From raw audio to screening result in under 3 seconds
SickNote is a binary cough classifier that distinguishes healthy coughs from abnormal ones. It converts audio recordings into mel spectrograms — visual representations of sound frequencies — and feeds them through an ensemble of five convolutional neural networks. Each prediction includes a Grad-CAM heatmap showing which spectrogram regions drove the result.
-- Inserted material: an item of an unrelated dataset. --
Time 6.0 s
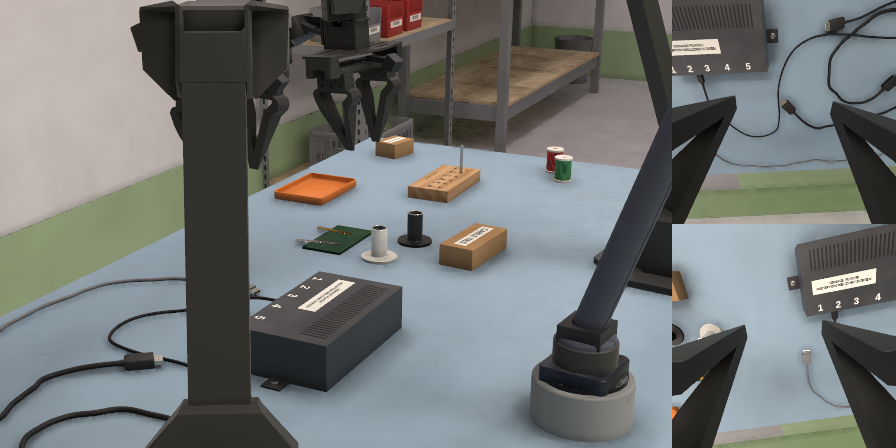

The COUGHVID dataset contains ~34,400 crowdsourced cough recordings. Of these, 2,841 were reviewed by four expert physicians who provided diagnostic labels.
34,400
Total recordings
2,841
Expert-labeled
~2,300
After filtering
Filtering criteria
Class distribution
A small convolutional neural network trained from scratch. Five models are trained with different random seeds and their predictions are averaged for robustness. Each result includes a Grad-CAM heatmap showing which spectrogram regions influenced the classification.
Input: (1, 64, T) mel spectrogram
↓
Conv2d(8) + BatchNorm + ReLU + MaxPool
Conv2d(16) + BatchNorm + ReLU + MaxPool
Conv2d(32) + BatchNorm + ReLU + MaxPool
↓
Flatten
Linear(128) + ReLU + Dropout(0.5)
Linear(1) → logit
Loss function
BCEWithLogitsLoss + pos_weight
Optimizer
Adam (lr=3e-4, wd=1e-4)
Ensemble
5 models, different seeds, averaged probabilities
Explainability
Grad-CAM heatmaps on last conv block
| Metric | Actual | Target |
|---|---|---|
| AUC-ROC | 0.73 | > 0.82 |
| Accuracy | 76% | > 78% |
| Sensitivity | 0.68 | > 0.75 |
| Specificity | 0.77 | > 0.70 |
Classification threshold optimized from 0.50 to 0.52 using Youden's J statistic to balance sensitivity and specificity. Metrics reported on the held-out test set (15% of data, never seen during training).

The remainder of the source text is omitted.